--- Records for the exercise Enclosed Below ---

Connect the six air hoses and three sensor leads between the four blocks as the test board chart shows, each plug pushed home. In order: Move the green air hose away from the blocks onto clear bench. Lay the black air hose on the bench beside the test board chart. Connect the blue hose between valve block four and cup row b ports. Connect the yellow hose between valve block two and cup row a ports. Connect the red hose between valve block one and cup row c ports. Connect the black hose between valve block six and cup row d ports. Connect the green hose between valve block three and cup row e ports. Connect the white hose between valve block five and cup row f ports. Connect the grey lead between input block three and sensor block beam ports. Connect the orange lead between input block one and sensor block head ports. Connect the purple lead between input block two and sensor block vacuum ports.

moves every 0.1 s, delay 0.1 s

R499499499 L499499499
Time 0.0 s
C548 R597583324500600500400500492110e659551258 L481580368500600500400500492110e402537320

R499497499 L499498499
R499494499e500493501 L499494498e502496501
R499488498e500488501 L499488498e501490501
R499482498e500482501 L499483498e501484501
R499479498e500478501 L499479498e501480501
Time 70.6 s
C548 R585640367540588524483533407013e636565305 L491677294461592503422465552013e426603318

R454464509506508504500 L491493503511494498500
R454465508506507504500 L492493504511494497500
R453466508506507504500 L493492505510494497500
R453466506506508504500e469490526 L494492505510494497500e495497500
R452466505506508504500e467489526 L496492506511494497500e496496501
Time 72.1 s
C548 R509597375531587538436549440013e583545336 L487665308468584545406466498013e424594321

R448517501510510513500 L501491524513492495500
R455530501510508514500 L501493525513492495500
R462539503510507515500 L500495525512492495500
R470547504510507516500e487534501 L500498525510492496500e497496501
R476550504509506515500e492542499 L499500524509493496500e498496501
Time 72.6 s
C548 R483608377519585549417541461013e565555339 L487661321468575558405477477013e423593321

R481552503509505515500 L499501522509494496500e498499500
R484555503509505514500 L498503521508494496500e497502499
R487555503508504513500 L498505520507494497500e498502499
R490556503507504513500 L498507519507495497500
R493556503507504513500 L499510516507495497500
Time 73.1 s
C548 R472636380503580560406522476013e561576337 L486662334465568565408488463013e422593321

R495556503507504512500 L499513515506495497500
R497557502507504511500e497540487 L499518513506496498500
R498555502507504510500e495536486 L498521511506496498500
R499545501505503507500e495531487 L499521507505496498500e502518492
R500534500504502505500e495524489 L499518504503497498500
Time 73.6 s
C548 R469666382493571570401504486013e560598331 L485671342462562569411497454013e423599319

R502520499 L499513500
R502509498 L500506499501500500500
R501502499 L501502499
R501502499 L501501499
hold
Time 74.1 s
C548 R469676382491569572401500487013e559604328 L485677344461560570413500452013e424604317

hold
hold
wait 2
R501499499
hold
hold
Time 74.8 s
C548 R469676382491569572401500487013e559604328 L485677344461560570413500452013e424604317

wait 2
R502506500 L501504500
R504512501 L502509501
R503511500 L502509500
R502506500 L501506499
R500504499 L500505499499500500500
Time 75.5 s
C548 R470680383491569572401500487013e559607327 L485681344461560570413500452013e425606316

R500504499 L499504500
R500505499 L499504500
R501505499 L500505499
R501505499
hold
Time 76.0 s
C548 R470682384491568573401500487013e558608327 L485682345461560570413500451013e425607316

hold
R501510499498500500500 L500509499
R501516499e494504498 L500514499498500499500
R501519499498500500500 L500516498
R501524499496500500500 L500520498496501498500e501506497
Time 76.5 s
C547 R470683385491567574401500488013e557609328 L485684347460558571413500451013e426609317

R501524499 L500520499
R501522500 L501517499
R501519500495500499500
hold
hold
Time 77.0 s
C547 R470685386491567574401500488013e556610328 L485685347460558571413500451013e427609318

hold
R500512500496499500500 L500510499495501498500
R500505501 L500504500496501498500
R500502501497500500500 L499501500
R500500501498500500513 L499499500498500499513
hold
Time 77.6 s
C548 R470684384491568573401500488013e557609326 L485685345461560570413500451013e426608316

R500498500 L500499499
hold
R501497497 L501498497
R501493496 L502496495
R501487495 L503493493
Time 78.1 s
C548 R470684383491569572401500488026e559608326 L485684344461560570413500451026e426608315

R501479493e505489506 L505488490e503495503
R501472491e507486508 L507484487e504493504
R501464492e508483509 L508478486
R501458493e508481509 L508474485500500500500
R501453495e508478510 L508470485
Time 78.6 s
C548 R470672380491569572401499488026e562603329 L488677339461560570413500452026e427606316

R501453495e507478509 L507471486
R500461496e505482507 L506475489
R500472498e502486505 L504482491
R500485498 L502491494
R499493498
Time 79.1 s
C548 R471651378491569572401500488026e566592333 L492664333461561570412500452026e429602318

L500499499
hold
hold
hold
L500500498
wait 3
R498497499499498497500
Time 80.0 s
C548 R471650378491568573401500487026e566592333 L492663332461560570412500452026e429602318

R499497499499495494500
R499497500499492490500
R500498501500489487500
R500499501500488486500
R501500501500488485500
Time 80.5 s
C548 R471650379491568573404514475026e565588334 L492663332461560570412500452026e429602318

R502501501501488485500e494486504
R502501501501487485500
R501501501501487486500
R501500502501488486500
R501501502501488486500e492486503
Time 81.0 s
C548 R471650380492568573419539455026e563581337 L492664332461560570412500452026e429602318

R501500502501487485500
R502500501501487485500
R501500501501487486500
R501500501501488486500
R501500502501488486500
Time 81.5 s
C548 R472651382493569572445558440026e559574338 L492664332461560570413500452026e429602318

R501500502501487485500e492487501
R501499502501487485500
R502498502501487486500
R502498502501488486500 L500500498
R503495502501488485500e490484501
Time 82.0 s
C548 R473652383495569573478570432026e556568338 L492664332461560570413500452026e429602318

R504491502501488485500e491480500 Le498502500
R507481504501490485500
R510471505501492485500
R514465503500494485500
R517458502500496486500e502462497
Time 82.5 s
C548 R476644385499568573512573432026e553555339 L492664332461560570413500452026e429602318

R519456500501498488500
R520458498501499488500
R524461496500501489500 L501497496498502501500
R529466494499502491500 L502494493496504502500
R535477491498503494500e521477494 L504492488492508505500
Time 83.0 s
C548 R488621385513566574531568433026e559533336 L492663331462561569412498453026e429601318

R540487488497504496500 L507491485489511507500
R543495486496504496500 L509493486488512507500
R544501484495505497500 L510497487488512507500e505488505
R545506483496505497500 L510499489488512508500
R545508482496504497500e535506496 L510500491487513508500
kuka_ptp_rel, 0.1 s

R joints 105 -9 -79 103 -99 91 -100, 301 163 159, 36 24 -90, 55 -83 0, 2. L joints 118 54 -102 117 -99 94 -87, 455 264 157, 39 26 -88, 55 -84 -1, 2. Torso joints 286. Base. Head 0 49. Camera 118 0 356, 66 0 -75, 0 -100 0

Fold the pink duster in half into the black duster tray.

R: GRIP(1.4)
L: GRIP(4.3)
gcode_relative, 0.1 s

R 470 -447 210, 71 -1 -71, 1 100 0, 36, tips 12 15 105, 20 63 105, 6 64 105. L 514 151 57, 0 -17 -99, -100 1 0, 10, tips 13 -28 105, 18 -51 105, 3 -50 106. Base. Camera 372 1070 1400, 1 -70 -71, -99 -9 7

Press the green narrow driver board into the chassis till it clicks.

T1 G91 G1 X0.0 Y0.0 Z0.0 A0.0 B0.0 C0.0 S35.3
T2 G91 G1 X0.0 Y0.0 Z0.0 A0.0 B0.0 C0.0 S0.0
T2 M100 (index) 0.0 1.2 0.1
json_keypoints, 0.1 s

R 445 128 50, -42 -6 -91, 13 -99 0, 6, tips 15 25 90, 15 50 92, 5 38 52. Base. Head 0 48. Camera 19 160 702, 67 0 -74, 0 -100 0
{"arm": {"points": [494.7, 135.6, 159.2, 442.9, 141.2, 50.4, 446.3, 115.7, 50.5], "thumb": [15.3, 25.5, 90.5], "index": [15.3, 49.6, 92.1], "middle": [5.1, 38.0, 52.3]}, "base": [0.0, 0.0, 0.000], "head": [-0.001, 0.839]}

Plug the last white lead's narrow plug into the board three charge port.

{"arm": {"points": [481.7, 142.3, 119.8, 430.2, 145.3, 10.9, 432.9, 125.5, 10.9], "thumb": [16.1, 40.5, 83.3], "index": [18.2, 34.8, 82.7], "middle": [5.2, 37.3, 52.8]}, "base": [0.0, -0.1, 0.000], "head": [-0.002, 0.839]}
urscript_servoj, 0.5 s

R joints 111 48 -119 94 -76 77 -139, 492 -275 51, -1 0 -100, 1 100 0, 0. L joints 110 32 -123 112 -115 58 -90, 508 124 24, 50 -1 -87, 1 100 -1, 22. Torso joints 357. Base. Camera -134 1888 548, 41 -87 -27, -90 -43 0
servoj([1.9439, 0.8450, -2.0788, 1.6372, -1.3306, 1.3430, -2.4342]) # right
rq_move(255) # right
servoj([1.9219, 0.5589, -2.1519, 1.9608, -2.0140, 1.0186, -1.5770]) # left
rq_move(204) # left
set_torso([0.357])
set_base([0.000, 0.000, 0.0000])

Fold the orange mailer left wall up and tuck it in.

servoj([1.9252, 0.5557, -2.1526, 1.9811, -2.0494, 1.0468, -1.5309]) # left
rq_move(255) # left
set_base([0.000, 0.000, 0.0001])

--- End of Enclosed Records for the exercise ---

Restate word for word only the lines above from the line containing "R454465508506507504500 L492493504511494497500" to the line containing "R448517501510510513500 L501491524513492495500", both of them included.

R454465508506507504500 L492493504511494497500
R453466508506507504500 L493492505510494497500
R453466506506508504500e469490526 L494492505510494497500e495497500
R452466505506508504500e467489526 L496492506511494497500e496496501
Time 72.1 s
C548 R509597375531587538436549440013e583545336 L487665308468584545406466498013e424594321

R448517501510510513500 L501491524513492495500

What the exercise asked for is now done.